86% Increase in Revenue to Record $81 Million
for Full Year 2022
Entered Into Business Combination Agreement
with Roth CH Acquisition IV Co. to Become a Public Company
Ended 2022 with Strong Revenue Visibility,
Including $96 Million Backlog
Tigo Energy, Inc. ("Tigo", or the "Company"), a
leading provider of intelligent solar and energy storage solutions,
today reported unaudited financial results for the year ended
December 31, 2022.
Full Year 2022 Financial and Operational Highlights
- Record revenue of $81.3 million, up 86% compared to $43.6
million in 2021
- Gross profit of $24.8 million, up 96% compared to $12.6 million
in 2021, with gross profit margin improving to 30% from 29% in
2021
- Net loss of $7.0 million, up 45% compared to a net loss of $4.9
million in 2021
- Adjusted EBITDA, a non-GAAP measure, totaled $2.5 million, an
improvement from an Adjusted EBITDA loss of $3.1 million in
2021
- Ended 2022 with backlog of $96.1 million, up from $14.5 million
at the end of 2021
- Entered into business combination agreement with Roth CH
Acquisition IV Co. (NASDAQ: ROCG) (“Roth CH IV” or “ROCG”) on
December 5, 2022
- Entered into an agreement to acquire energy data analytics
software company Foresight Energy Ltd., expanding Tigo’s ability to
leverage energy consumption and production data for solar energy
producers
Management Commentary
“Tigo had an extraordinary year by many measures,” said Zvi
Alon, Chairman and CEO of Tigo. “Driven by significant growth
within our MLPE solution, we achieved record revenue, nearly
doubled our gross profit, and built a robust customer order
backlog. In addition, our Energy Intelligence solutions, introduced
in late 2021 in the Americas and in the third quarter of 2022 in
Europe, are showing strong sales momentum, representing 4% of our
2022 sales and 7% of our backlog at December 31, 2022. For
customers searching for higher quality products in the marketplace,
our solutions’ open architecture, easy installation, and powerful
software clearly resonate.”
“Tigo ended the year on solid financial footing,” added Bill
Roeschlein, CFO of Tigo. “Additionally, the Company has already
lowered its cost of capital in the first quarter of 2023, by paying
off its term debt and raising $50 million in convertible notes. We
are confident in the path ahead for Tigo, and look forward to
providing more updates in the coming quarters.”
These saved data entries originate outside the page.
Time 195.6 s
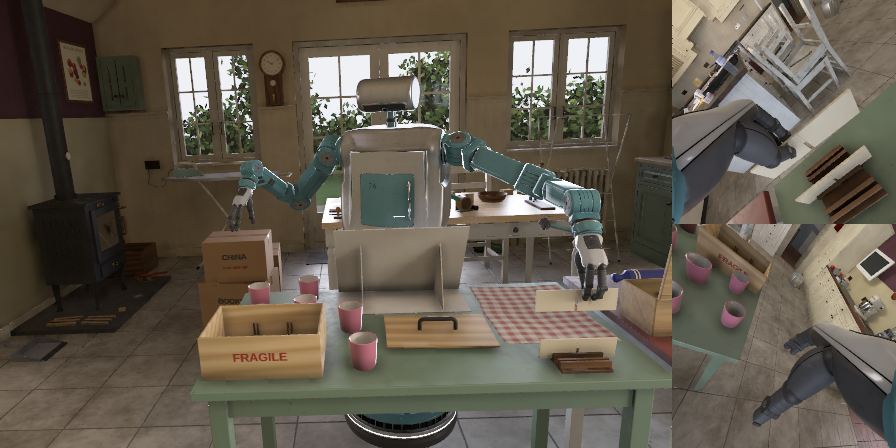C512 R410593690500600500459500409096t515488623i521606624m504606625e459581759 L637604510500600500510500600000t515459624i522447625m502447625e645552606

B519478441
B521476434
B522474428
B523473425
Full Year 2022 Financial Results
Results compare the 2022 fiscal year ended December 31, 2022 to
the 2021 fiscal year ended December 31, 2021 unless otherwise
indicated.
- Revenue for 2022 totaled $81.3 million, an 86% increase from
$43.6 million in 2021. The increase was primarily due to higher
worldwide sales of its TS4 MLPE products, particularly in
Europe.
- Gross profit for 2022 totaled $24.8 million (30% of total
revenue), a 96% increase from $12.6 million (29% of total revenue)
in 2021.
- Total operating expenses for 2022 totaled $25.7 million, a 57%
increase from $16.4 million in 2021. The increase was primarily due
to higher headcount to support the Company’s growth initiatives and
M&A transaction expenses associated with the Company’s de-SPAC
activities.
- Net loss for 2022 totaled $7.0 million, compared to net loss of
$4.9 million for 2021. Net loss for 2022 included a loss on the
extinguishment of debt in the amount of $3.6 million in 2022.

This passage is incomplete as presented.